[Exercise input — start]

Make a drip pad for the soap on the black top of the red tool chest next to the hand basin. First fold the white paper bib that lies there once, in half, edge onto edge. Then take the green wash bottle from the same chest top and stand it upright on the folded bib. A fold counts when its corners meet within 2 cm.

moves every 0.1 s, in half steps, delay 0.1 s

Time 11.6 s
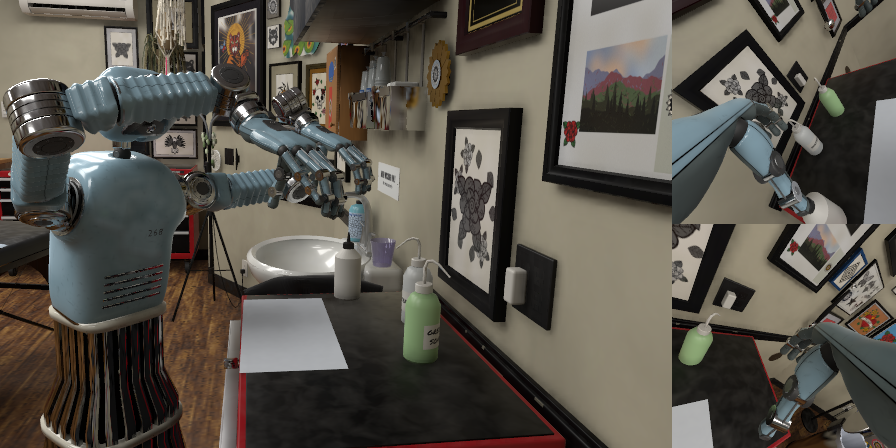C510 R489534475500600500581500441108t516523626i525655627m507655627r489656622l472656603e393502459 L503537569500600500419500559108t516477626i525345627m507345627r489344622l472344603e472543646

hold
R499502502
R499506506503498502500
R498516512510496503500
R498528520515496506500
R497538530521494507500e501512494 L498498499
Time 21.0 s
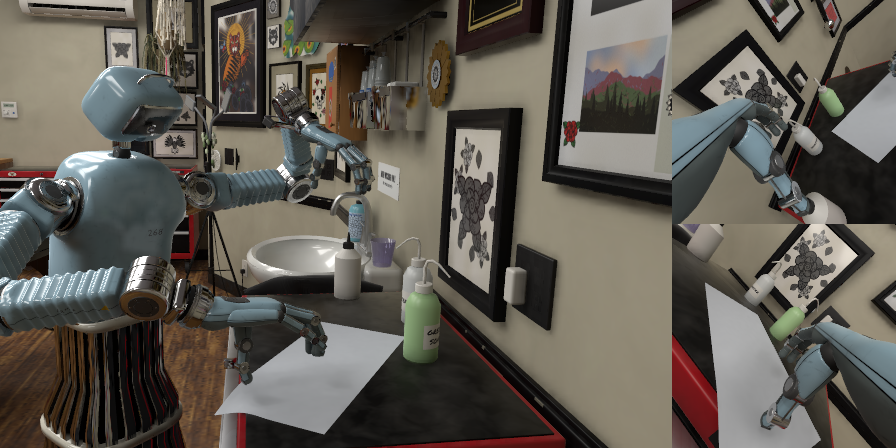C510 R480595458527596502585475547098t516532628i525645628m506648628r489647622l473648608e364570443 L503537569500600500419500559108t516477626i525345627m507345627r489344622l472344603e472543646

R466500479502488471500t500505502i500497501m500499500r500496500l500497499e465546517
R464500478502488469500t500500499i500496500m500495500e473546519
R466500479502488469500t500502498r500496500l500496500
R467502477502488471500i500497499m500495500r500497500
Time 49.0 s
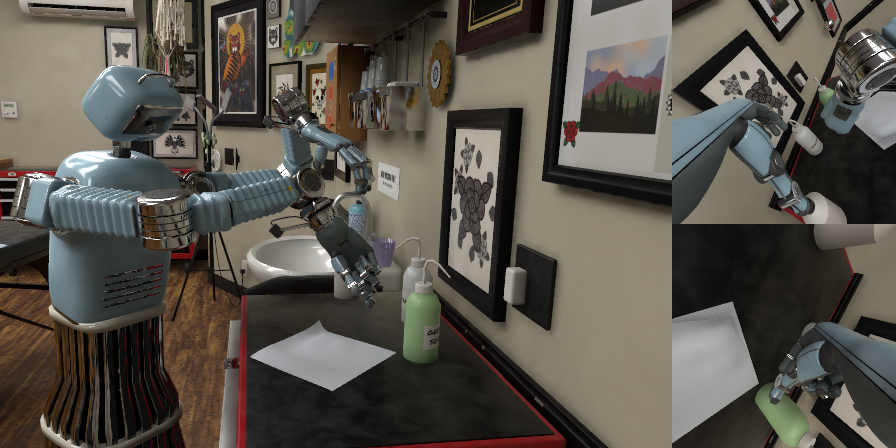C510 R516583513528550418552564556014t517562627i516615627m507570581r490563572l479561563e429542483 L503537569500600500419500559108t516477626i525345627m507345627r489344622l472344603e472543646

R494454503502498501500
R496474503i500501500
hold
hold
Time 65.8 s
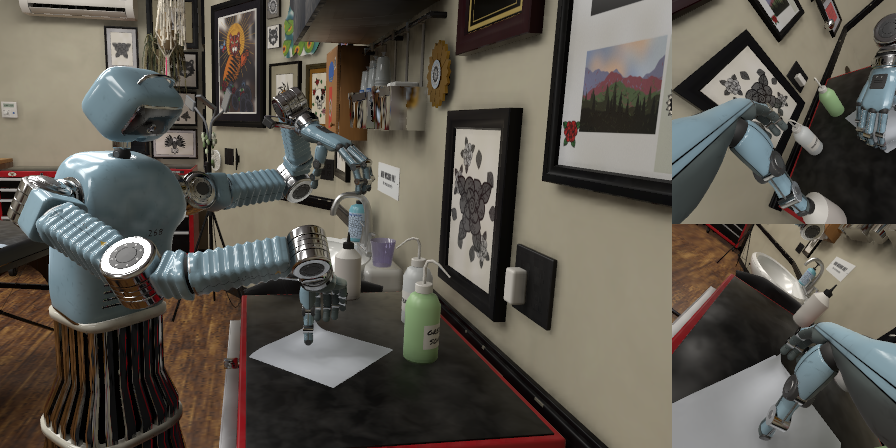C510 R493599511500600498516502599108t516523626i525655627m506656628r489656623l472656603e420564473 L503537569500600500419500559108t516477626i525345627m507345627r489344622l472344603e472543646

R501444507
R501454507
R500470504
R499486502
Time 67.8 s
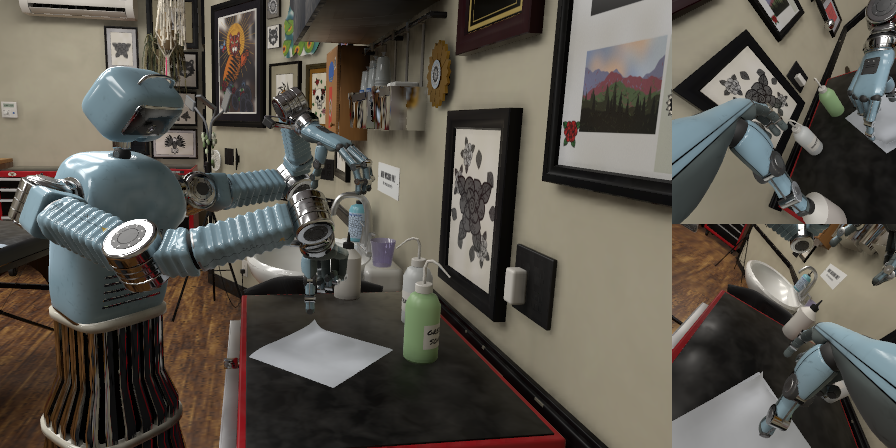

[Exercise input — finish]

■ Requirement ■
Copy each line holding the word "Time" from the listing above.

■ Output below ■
Time 11.6 s
Time 21.0 s
Time 49.0 s
Time 65.8 s
Time 67.8 s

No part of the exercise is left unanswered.